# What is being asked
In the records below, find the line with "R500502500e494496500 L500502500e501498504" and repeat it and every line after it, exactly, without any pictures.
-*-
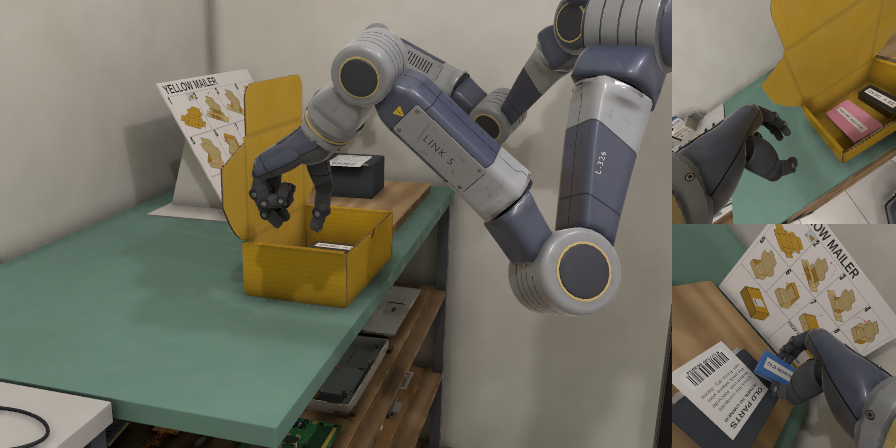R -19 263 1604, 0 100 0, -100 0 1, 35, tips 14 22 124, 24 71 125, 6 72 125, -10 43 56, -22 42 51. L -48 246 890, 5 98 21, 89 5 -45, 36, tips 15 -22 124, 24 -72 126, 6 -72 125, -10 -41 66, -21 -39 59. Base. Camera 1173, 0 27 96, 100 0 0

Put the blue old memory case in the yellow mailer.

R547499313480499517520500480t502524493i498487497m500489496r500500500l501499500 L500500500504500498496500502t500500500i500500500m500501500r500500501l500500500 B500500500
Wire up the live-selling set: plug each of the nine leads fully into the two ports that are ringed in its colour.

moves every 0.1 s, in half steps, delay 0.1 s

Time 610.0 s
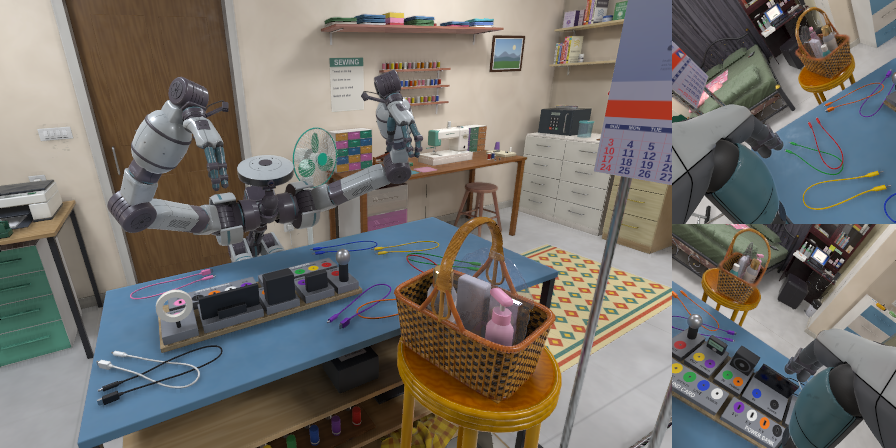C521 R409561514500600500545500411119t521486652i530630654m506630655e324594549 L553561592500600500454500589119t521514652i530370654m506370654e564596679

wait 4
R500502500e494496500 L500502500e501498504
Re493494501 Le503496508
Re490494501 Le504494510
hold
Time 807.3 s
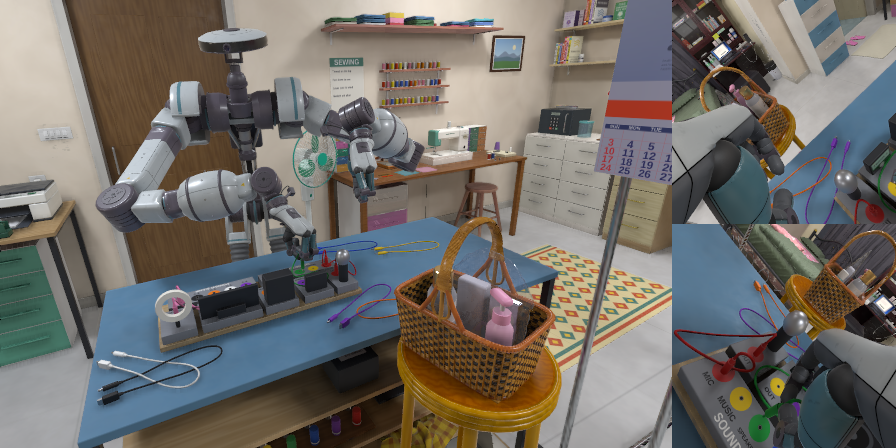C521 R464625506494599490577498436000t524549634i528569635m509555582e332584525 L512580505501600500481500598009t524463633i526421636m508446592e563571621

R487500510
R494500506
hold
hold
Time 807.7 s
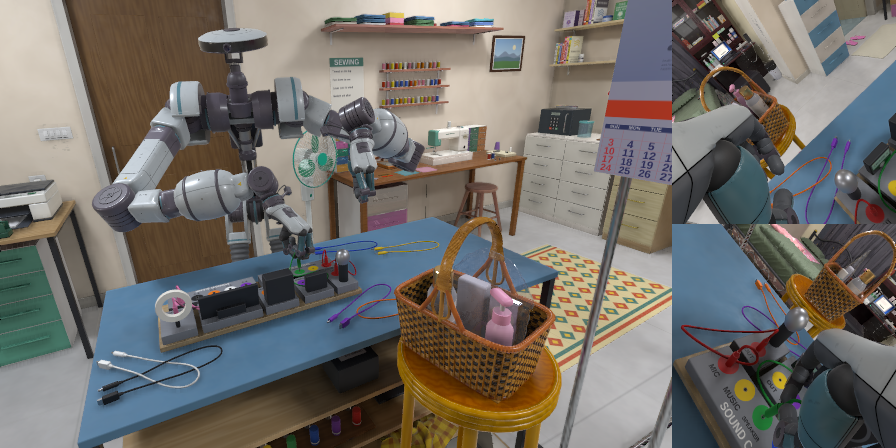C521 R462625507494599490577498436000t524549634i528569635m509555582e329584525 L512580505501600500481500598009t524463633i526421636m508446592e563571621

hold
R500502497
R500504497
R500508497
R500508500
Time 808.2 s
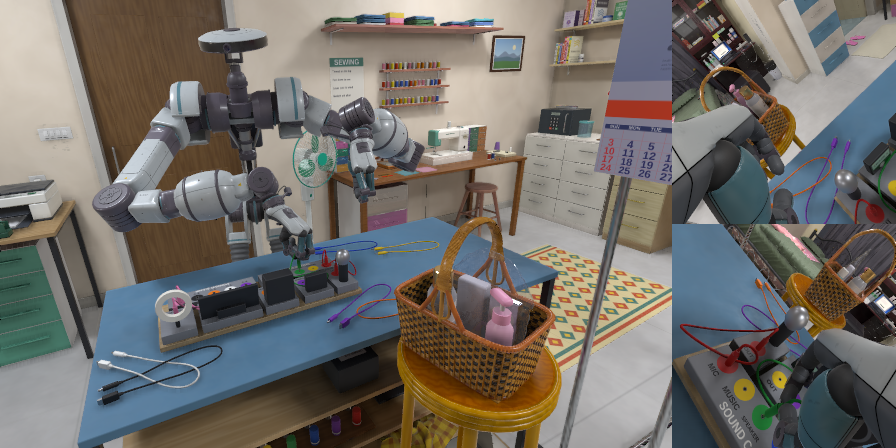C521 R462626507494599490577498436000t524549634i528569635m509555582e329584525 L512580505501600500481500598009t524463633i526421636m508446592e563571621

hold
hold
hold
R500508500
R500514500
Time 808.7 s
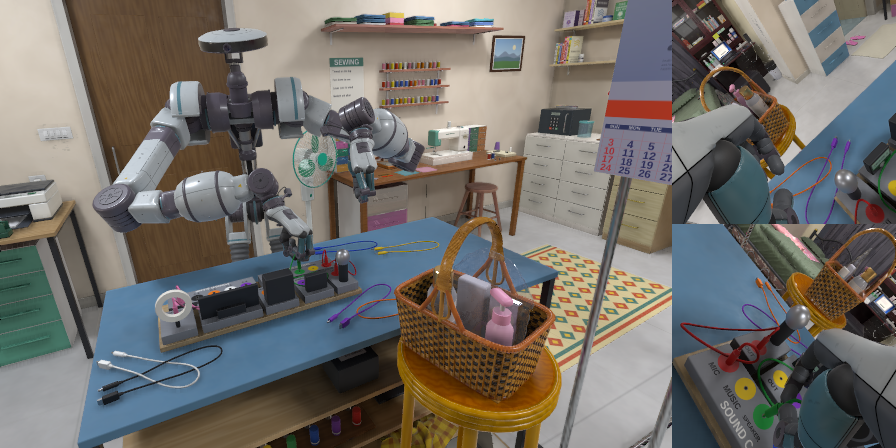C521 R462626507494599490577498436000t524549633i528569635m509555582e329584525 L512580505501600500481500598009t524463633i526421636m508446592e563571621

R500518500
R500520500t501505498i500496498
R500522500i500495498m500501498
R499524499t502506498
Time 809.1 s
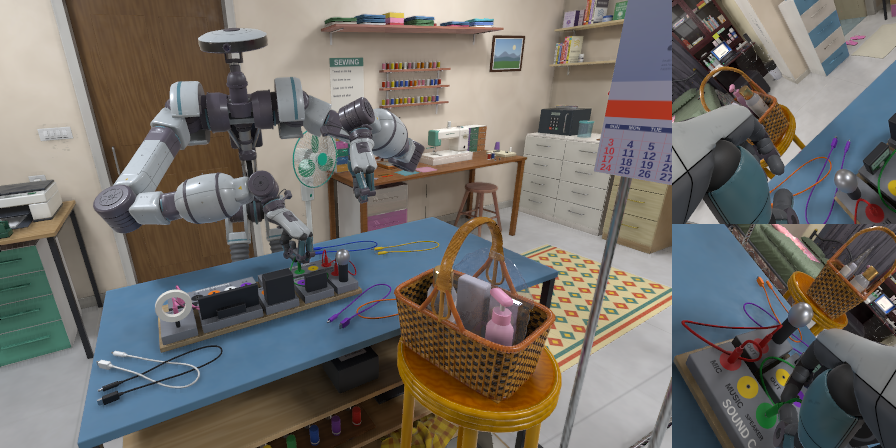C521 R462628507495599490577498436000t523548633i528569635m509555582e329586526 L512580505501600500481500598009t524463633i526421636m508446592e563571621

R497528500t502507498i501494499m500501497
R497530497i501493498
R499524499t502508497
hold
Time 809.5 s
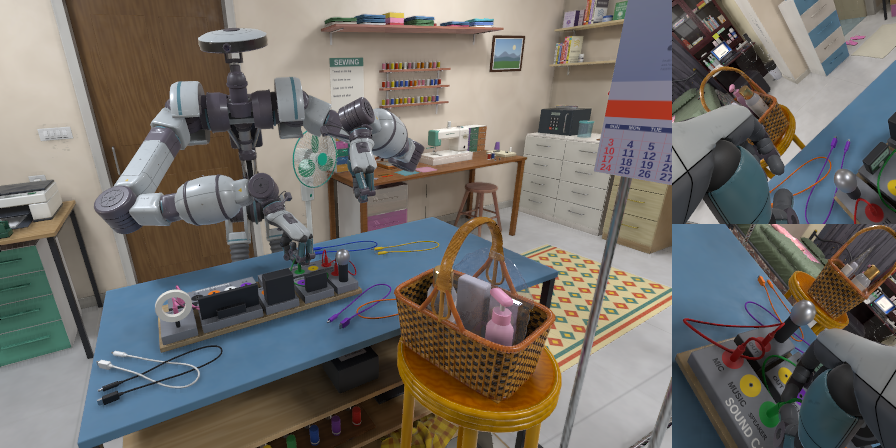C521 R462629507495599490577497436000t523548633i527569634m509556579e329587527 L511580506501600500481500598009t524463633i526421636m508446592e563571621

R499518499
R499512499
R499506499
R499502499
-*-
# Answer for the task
R500502500e494496500 L500502500e501498504
Re493494501 Le503496508
Re490494501 Le504494510
hold
Time 807.3 s
C521 R464625506494599490577498436000t524549634i528569635m509555582e332584525 L512580505501600500481500598009t524463633i526421636m508446592e563571621

R487500510
R494500506
hold
hold
Time 807.7 s
C521 R462625507494599490577498436000t524549634i528569635m509555582e329584525 L512580505501600500481500598009t524463633i526421636m508446592e563571621

hold
R500502497
R500504497
R500508497
R500508500
Time 808.2 s
C521 R462626507494599490577498436000t524549634i528569635m509555582e329584525 L512580505501600500481500598009t524463633i526421636m508446592e563571621

hold
hold
hold
R500508500
R500514500
Time 808.7 s
C521 R462626507494599490577498436000t524549633i528569635m509555582e329584525 L512580505501600500481500598009t524463633i526421636m508446592e563571621

R500518500
R500520500t501505498i500496498
R500522500i500495498m500501498
R499524499t502506498
Time 809.1 s
C521 R462628507495599490577498436000t523548633i528569635m509555582e329586526 L512580505501600500481500598009t524463633i526421636m508446592e563571621

R497528500t502507498i501494499m500501497
R497530497i501493498
R499524499t502508497
hold
Time 809.5 s
C521 R462629507495599490577497436000t523548633i527569634m509556579e329587527 L511580506501600500481500598009t524463633i526421636m508446592e563571621

R499518499
R499512499
R499506499
R499502499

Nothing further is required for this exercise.